黃彩芸的迷信思想更嚴重,聽姚大頭說鄉里人懷疑這是「天火」,嚇得瑟瑟發抖,一迭聲問「怎麼辦」。姚大頭是沒有見過世面的鄉下人,哪裡知道該怎麼辦。倒是黃今白那個當教師的兒子有見識,說不行的話,就報告派出所吧。到派出所一說情況,在場警察連同見多識廣的老洪在內都覺吃驚,尋思人已經殺了,還要燒他屍體干甚?副所長小馬即刻給專案組打了電話。

穆容漢聞訊,馬上招呼徐、胡、宋三人前往黃家莊。來到祠堂後院,那口棺材已經燒得差不多了,黃繼仕的屍體也因煙熏火燎石灰灼烤慘不忍睹。偵查員甚至懷疑這究竟是不是黃繼仕本人的屍身。問黃彩芸,她抹著眼淚說確是丈夫遺體,因為黃繼仕的背部有一道刀疤,已經察看過了,沒錯。

祠堂後院約有七八十平方米面積,停放著十九口棺材,都是這三年里去世的黃氏家族成員。院子里是泥地,下半夜姚大頭救火時潑了二十來桶水,一干村人又闖進來過,天明後還下了雨,地面上是一副什麼狀況可想而知。不過,偵查員還是在一口棺材下面的墊棺木一側發現了一個空瓶子,聞了聞,有一股汽油味兒,於是便斷定黃繼仕那口棺材是給人澆了汽油點燃的。汽油澆在棺材蓋上,所以姚大頭髮現起火趕到現場時棺材蓋已經快燒沒了。

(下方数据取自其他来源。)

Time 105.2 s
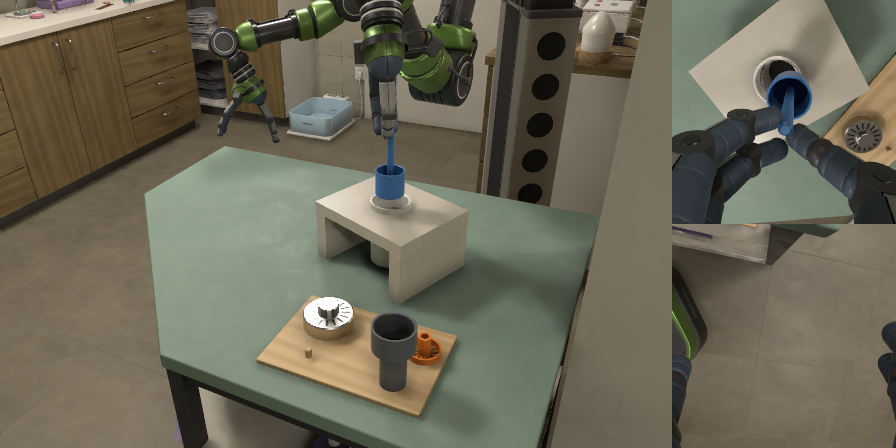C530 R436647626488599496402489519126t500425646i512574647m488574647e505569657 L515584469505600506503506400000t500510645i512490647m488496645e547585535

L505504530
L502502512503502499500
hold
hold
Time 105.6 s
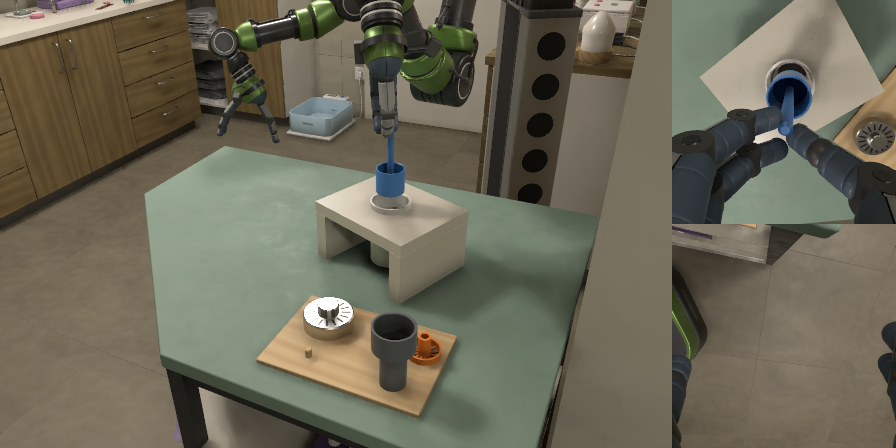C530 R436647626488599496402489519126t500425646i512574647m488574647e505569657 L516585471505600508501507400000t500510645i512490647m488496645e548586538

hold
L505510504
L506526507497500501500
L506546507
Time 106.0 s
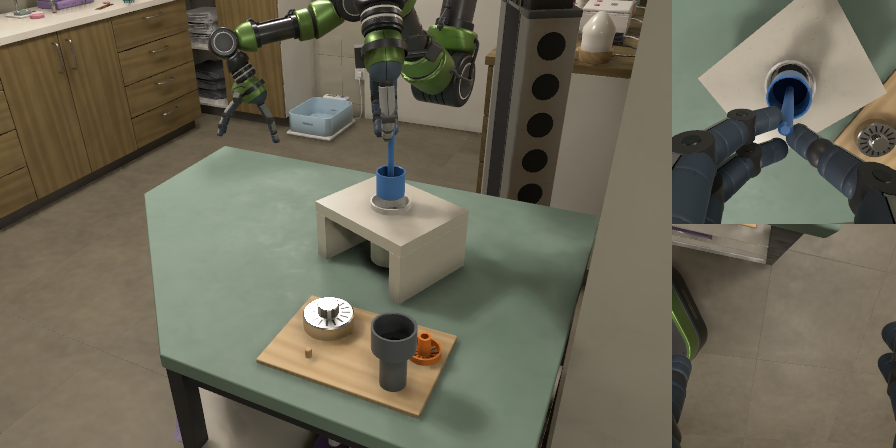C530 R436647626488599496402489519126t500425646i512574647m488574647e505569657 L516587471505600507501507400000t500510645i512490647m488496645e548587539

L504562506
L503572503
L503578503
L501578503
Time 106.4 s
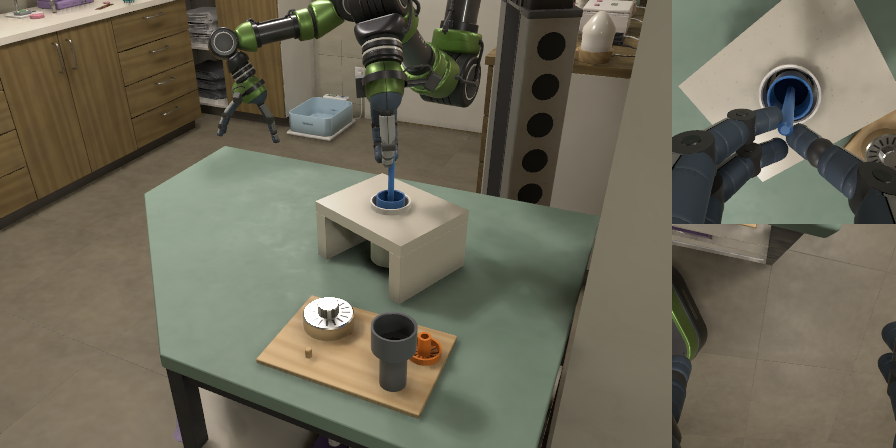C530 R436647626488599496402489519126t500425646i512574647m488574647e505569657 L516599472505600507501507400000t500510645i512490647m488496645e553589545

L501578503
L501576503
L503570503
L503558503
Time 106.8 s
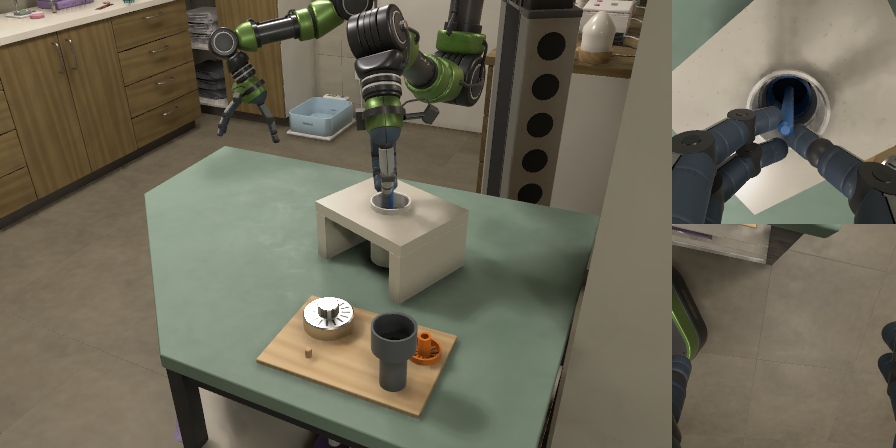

偵查員又查看了院牆,發現東側角落有人攀爬過的痕迹。牆外的泥地上有一枚清晰的腳印,一看便知是昨晚留下的,因為踩得瓷實,所以沒讓早晨的雨水沖損。那時公安機關還沒有專職的痕迹技術員,都是刑警自己提取痕迹。可是,專案組出來得急,沒帶石膏粉,徐紫山急中生智,讓姚大頭去村子裡弄了些糯米粉,用水攪了攪,當石膏粉倒在腳印上,待糯米粉干後就可以獲取一枚完整的腳印了。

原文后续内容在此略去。